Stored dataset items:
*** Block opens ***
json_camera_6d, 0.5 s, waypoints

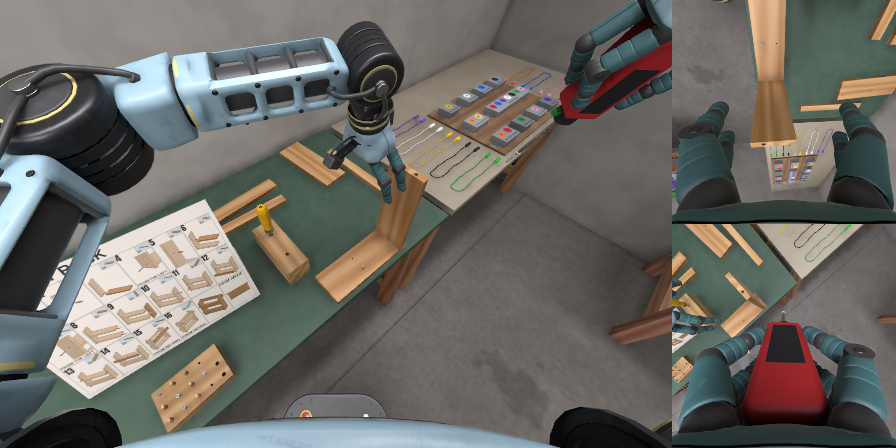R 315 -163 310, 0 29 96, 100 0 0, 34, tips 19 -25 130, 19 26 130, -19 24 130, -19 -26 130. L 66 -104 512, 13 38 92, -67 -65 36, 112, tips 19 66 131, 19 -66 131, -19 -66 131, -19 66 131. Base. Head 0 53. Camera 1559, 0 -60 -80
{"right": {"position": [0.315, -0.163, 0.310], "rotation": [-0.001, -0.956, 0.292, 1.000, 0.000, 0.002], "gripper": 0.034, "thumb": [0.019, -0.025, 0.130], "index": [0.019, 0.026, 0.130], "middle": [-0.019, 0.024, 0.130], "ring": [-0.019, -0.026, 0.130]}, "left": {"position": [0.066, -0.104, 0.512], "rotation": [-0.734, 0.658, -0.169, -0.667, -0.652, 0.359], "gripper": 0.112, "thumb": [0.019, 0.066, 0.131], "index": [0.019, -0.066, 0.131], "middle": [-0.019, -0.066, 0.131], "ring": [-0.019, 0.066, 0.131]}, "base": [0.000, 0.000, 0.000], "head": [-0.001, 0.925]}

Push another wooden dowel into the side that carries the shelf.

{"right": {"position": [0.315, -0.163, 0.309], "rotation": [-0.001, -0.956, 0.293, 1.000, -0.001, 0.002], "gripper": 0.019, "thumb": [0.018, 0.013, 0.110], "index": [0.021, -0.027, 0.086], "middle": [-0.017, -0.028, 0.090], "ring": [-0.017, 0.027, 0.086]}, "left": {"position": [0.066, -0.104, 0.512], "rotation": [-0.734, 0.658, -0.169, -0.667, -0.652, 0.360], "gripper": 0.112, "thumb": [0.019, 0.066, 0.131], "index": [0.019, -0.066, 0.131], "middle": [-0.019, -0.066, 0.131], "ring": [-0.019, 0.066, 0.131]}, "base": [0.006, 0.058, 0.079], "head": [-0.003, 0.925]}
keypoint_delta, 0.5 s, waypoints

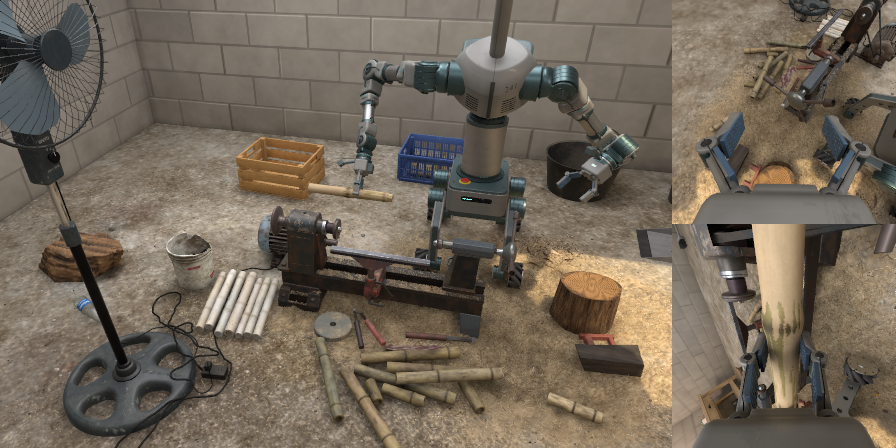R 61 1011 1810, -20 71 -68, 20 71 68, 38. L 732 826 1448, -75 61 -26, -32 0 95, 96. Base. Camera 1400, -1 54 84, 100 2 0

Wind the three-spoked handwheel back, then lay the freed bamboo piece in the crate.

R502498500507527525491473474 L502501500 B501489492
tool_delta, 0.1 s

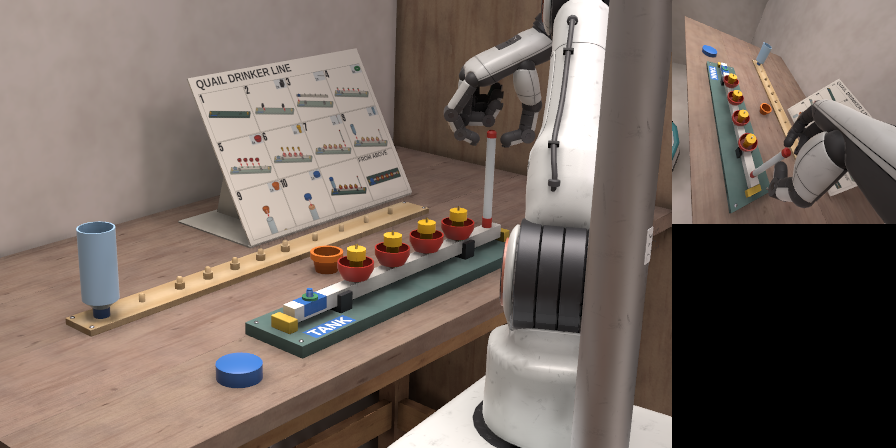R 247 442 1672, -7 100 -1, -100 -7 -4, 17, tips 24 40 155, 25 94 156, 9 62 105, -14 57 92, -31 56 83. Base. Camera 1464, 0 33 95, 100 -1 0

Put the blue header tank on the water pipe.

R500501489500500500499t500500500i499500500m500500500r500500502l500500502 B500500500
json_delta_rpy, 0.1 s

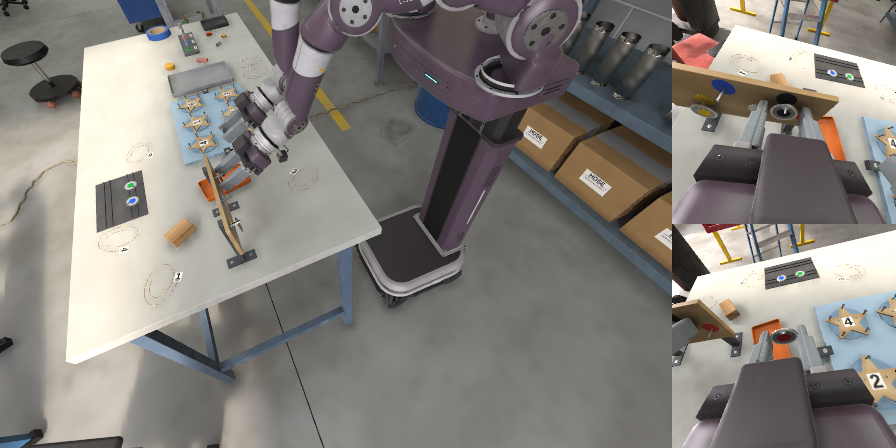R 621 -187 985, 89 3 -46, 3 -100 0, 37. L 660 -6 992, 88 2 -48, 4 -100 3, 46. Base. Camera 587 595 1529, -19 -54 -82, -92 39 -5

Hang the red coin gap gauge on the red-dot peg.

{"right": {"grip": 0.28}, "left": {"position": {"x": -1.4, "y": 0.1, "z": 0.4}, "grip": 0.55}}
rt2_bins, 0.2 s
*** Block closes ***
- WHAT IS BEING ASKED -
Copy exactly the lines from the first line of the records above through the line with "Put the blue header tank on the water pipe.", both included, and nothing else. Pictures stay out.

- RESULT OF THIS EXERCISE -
json_camera_6d, 0.5 s, waypoints

R 315 -163 310, 0 29 96, 100 0 0, 34, tips 19 -25 130, 19 26 130, -19 24 130, -19 -26 130. L 66 -104 512, 13 38 92, -67 -65 36, 112, tips 19 66 131, 19 -66 131, -19 -66 131, -19 66 131. Base. Head 0 53. Camera 1559, 0 -60 -80
{"right": {"position": [0.315, -0.163, 0.310], "rotation": [-0.001, -0.956, 0.292, 1.000, 0.000, 0.002], "gripper": 0.034, "thumb": [0.019, -0.025, 0.130], "index": [0.019, 0.026, 0.130], "middle": [-0.019, 0.024, 0.130], "ring": [-0.019, -0.026, 0.130]}, "left": {"position": [0.066, -0.104, 0.512], "rotation": [-0.734, 0.658, -0.169, -0.667, -0.652, 0.359], "gripper": 0.112, "thumb": [0.019, 0.066, 0.131], "index": [0.019, -0.066, 0.131], "middle": [-0.019, -0.066, 0.131], "ring": [-0.019, 0.066, 0.131]}, "base": [0.000, 0.000, 0.000], "head": [-0.001, 0.925]}

Push another wooden dowel into the side that carries the shelf.

{"right": {"position": [0.315, -0.163, 0.309], "rotation": [-0.001, -0.956, 0.293, 1.000, -0.001, 0.002], "gripper": 0.019, "thumb": [0.018, 0.013, 0.110], "index": [0.021, -0.027, 0.086], "middle": [-0.017, -0.028, 0.090], "ring": [-0.017, 0.027, 0.086]}, "left": {"position": [0.066, -0.104, 0.512], "rotation": [-0.734, 0.658, -0.169, -0.667, -0.652, 0.360], "gripper": 0.112, "thumb": [0.019, 0.066, 0.131], "index": [0.019, -0.066, 0.131], "middle": [-0.019, -0.066, 0.131], "ring": [-0.019, 0.066, 0.131]}, "base": [0.006, 0.058, 0.079], "head": [-0.003, 0.925]}
keypoint_delta, 0.5 s, waypoints

R 61 1011 1810, -20 71 -68, 20 71 68, 38. L 732 826 1448, -75 61 -26, -32 0 95, 96. Base. Camera 1400, -1 54 84, 100 2 0

Wind the three-spoked handwheel back, then lay the freed bamboo piece in the crate.

R502498500507527525491473474 L502501500 B501489492
tool_delta, 0.1 s

R 247 442 1672, -7 100 -1, -100 -7 -4, 17, tips 24 40 155, 25 94 156, 9 62 105, -14 57 92, -31 56 83. Base. Camera 1464, 0 33 95, 100 -1 0

Put the blue header tank on the water pipe.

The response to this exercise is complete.